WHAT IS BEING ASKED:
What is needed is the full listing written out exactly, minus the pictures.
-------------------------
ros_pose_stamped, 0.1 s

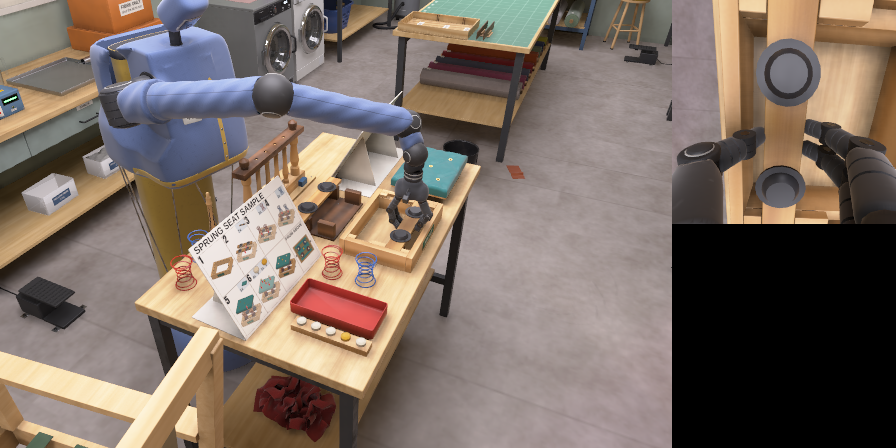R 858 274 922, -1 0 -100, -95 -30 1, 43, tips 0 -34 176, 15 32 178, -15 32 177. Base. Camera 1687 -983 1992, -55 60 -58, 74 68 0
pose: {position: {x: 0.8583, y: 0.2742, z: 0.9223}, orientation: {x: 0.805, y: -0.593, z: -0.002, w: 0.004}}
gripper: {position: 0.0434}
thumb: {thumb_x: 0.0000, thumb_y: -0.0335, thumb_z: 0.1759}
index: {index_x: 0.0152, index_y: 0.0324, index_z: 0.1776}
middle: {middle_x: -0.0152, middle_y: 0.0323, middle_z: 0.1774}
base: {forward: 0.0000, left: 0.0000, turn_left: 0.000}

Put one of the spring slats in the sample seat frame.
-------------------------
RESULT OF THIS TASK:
ros_pose_stamped, 0.1 s

R 858 274 922, -1 0 -100, -95 -30 1, 43, tips 0 -34 176, 15 32 178, -15 32 177. Base. Camera 1687 -983 1992, -55 60 -58, 74 68 0
pose: {position: {x: 0.8583, y: 0.2742, z: 0.9223}, orientation: {x: 0.805, y: -0.593, z: -0.002, w: 0.004}}
gripper: {position: 0.0434}
thumb: {thumb_x: 0.0000, thumb_y: -0.0335, thumb_z: 0.1759}
index: {index_x: 0.0152, index_y: 0.0324, index_z: 0.1776}
middle: {middle_x: -0.0152, middle_y: 0.0323, middle_z: 0.1774}
base: {forward: 0.0000, left: 0.0000, turn_left: 0.000}

Put one of the spring slats in the sample seat frame.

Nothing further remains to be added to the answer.